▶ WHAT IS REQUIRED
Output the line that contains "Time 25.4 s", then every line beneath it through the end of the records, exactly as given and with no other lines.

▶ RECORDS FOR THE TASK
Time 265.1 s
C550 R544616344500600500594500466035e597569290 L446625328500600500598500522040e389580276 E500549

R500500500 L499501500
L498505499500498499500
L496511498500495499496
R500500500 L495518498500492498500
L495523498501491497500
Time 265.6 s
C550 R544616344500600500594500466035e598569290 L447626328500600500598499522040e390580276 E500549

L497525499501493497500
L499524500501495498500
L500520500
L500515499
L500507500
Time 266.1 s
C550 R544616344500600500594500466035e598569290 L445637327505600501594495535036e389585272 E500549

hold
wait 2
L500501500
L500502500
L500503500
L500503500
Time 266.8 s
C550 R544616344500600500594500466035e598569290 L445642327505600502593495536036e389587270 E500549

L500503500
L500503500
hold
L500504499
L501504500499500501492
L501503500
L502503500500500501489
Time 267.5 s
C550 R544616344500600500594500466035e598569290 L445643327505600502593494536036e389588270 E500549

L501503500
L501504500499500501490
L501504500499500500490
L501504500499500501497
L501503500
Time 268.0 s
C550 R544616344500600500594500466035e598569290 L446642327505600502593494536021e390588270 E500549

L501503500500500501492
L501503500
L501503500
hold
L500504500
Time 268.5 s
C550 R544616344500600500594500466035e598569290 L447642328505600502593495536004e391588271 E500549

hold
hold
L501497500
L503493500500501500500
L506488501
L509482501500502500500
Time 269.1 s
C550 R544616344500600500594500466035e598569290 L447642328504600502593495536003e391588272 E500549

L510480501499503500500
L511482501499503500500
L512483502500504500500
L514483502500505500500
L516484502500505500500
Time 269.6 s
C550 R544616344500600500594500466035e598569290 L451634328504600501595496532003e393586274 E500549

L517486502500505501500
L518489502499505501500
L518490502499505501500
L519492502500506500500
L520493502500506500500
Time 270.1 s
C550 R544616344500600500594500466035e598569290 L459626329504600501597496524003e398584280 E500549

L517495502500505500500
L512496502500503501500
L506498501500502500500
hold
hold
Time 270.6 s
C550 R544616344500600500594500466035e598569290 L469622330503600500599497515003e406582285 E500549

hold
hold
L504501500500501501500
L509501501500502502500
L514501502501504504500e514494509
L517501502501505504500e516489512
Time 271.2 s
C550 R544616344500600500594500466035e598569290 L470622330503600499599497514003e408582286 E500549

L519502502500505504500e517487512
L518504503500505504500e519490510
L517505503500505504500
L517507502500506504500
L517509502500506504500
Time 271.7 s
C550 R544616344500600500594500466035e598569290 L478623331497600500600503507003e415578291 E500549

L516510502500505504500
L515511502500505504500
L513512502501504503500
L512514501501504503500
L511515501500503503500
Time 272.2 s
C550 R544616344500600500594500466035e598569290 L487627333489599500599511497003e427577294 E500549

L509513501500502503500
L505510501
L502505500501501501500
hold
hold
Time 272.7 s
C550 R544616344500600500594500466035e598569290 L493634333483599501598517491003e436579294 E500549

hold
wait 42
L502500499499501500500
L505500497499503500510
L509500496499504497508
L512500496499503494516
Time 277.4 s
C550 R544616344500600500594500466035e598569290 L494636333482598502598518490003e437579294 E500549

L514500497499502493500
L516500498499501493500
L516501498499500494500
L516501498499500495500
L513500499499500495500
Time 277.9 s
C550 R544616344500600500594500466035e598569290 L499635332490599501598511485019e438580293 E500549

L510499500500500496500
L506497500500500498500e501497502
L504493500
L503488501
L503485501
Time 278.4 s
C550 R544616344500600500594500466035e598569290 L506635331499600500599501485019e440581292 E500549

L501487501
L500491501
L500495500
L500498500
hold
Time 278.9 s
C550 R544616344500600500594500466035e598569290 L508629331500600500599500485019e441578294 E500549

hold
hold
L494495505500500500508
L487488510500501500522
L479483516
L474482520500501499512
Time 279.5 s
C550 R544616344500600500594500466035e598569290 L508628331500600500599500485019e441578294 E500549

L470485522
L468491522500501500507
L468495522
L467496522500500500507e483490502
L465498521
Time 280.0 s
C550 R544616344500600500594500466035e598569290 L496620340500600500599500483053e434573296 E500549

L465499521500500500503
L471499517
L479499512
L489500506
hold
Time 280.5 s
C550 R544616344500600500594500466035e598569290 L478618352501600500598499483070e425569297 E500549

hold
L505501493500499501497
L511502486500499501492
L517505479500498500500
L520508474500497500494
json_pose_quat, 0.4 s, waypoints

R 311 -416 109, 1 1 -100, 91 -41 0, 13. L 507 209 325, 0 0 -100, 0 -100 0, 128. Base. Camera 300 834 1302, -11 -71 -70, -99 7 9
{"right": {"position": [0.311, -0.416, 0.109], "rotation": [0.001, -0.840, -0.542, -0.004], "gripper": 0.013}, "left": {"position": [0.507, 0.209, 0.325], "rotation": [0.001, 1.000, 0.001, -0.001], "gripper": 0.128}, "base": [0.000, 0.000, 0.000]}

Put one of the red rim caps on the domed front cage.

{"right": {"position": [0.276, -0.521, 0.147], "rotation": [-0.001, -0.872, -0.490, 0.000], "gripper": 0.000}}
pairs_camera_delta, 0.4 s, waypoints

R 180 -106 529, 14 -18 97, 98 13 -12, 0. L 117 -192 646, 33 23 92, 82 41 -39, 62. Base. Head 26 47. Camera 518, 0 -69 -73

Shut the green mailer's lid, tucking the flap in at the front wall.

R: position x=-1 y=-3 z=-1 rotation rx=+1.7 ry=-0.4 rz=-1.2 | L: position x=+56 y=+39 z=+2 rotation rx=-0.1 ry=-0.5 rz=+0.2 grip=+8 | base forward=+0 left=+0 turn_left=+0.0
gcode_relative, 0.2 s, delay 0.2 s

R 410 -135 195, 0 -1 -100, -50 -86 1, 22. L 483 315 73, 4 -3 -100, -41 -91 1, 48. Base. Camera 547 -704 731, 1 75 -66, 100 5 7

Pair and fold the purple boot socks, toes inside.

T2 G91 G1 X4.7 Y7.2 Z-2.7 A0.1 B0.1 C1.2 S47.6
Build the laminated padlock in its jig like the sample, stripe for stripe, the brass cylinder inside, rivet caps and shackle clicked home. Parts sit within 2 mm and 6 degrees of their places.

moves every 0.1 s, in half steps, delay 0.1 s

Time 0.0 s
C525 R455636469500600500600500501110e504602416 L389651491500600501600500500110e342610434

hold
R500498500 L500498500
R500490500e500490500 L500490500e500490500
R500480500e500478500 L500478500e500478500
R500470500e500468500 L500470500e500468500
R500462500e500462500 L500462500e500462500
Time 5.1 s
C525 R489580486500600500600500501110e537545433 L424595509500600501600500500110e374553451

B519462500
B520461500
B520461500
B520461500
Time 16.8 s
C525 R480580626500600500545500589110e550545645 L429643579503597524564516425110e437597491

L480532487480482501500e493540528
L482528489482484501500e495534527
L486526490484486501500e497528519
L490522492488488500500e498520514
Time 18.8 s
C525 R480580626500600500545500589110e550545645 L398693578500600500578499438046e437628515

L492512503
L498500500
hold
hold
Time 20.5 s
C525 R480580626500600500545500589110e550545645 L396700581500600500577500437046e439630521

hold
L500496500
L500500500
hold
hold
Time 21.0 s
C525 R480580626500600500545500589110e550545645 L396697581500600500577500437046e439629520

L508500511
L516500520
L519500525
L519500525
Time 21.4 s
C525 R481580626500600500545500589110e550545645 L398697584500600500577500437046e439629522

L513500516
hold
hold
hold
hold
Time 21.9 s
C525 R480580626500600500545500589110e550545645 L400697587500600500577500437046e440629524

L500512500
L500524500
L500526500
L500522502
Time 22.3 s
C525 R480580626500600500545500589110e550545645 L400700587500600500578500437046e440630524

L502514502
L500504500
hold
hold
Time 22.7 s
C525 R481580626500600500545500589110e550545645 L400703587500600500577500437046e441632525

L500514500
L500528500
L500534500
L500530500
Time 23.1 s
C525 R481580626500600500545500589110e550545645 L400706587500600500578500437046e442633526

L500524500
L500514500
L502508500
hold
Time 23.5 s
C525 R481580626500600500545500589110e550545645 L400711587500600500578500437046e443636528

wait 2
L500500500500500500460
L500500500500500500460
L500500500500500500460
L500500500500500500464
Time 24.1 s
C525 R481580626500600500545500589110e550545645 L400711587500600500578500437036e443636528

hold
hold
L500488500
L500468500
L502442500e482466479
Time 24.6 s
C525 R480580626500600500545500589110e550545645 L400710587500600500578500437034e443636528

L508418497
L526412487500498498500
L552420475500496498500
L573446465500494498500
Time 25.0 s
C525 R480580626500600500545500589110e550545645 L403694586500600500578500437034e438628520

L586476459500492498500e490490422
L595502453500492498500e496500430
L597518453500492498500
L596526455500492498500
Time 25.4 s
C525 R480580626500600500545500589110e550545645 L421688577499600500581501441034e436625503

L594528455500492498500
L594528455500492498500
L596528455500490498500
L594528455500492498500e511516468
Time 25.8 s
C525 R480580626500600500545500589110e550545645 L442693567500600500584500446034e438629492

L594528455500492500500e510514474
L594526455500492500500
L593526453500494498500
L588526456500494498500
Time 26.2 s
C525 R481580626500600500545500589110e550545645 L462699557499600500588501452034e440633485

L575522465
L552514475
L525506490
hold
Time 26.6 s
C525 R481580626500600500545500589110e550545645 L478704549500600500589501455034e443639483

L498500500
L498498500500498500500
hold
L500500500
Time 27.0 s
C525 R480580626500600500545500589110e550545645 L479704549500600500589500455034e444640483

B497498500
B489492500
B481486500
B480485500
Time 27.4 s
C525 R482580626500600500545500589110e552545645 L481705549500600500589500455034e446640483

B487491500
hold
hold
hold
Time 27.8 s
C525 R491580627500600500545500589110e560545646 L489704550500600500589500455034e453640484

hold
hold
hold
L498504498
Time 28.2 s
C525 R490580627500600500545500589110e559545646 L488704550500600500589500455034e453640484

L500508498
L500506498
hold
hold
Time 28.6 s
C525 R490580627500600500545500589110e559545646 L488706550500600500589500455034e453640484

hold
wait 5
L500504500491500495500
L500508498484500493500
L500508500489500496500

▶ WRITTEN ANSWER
Time 25.4 s
C525 R480580626500600500545500589110e550545645 L421688577499600500581501441034e436625503

L594528455500492498500
L594528455500492498500
L596528455500490498500
L594528455500492498500e511516468
Time 25.8 s
C525 R480580626500600500545500589110e550545645 L442693567500600500584500446034e438629492

L594528455500492500500e510514474
L594526455500492500500
L593526453500494498500
L588526456500494498500
Time 26.2 s
C525 R481580626500600500545500589110e550545645 L462699557499600500588501452034e440633485

L575522465
L552514475
L525506490
hold
Time 26.6 s
C525 R481580626500600500545500589110e550545645 L478704549500600500589501455034e443639483

L498500500
L498498500500498500500
hold
L500500500
Time 27.0 s
C525 R480580626500600500545500589110e550545645 L479704549500600500589500455034e444640483

B497498500
B489492500
B481486500
B480485500
Time 27.4 s
C525 R482580626500600500545500589110e552545645 L481705549500600500589500455034e446640483

B487491500
hold
hold
hold
Time 27.8 s
C525 R491580627500600500545500589110e560545646 L489704550500600500589500455034e453640484

hold
hold
hold
L498504498
Time 28.2 s
C525 R490580627500600500545500589110e559545646 L488704550500600500589500455034e453640484

L500508498
L500506498
hold
hold
Time 28.6 s
C525 R490580627500600500545500589110e559545646 L488706550500600500589500455034e453640484

hold
wait 5
L500504500491500495500
L500508498484500493500
L500508500489500496500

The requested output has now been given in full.